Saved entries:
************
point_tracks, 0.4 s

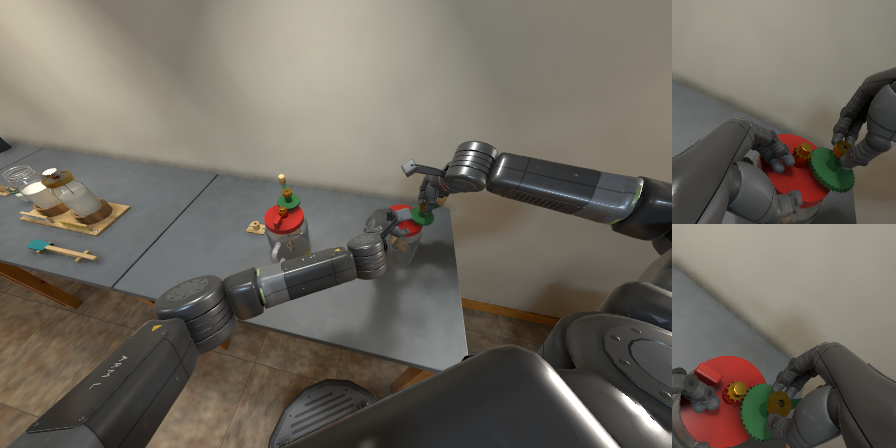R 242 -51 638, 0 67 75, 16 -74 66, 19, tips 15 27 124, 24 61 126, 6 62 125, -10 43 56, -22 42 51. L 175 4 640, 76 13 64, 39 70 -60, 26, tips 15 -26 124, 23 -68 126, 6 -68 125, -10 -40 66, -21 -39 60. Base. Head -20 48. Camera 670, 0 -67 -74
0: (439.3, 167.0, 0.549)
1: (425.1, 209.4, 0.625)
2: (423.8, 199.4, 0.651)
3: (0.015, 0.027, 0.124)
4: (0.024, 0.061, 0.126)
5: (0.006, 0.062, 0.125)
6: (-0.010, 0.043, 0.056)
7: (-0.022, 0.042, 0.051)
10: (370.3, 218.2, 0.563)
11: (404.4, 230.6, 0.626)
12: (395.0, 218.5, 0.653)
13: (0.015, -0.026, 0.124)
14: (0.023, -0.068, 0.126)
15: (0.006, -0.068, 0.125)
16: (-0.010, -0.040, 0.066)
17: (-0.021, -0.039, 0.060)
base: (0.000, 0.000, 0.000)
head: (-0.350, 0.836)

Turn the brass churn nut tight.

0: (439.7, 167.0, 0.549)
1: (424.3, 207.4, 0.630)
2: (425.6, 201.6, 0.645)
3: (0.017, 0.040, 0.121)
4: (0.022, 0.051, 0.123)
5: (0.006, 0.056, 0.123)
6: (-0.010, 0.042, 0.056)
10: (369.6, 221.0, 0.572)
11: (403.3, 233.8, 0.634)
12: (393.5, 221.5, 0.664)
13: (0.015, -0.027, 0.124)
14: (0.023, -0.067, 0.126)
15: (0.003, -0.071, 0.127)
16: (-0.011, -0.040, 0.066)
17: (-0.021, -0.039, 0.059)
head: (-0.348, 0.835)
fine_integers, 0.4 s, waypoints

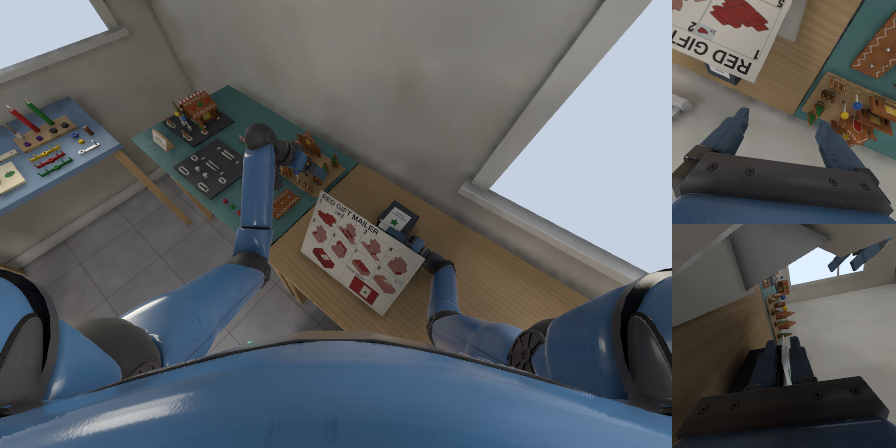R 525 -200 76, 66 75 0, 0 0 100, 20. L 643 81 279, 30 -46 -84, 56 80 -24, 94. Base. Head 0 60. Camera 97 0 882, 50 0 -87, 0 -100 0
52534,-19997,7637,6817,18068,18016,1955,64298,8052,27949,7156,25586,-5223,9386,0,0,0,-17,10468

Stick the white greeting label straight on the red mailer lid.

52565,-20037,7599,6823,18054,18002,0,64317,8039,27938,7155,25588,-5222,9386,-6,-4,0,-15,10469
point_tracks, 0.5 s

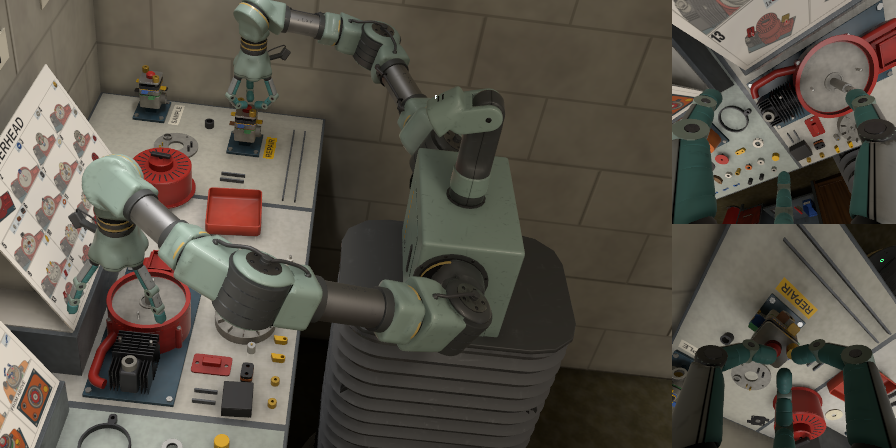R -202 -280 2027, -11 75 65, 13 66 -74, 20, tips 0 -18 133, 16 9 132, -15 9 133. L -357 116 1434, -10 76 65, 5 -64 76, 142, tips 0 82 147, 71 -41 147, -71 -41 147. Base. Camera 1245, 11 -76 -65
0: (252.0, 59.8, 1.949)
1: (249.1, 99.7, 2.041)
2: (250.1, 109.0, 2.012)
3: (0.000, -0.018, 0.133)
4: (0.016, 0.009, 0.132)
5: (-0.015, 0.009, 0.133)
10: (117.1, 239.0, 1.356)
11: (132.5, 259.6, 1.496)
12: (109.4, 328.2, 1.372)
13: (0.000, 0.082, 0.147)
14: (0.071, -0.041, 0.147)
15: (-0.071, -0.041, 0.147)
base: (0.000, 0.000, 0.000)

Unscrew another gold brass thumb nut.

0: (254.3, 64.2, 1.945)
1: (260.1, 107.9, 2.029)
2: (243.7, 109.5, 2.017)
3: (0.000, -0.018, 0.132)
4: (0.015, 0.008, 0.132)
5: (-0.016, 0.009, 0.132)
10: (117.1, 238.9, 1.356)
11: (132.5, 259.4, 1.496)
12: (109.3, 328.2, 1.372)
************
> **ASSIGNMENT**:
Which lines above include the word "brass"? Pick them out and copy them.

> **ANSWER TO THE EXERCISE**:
Turn the brass churn nut tight.
Unscrew another gold brass thumb nut.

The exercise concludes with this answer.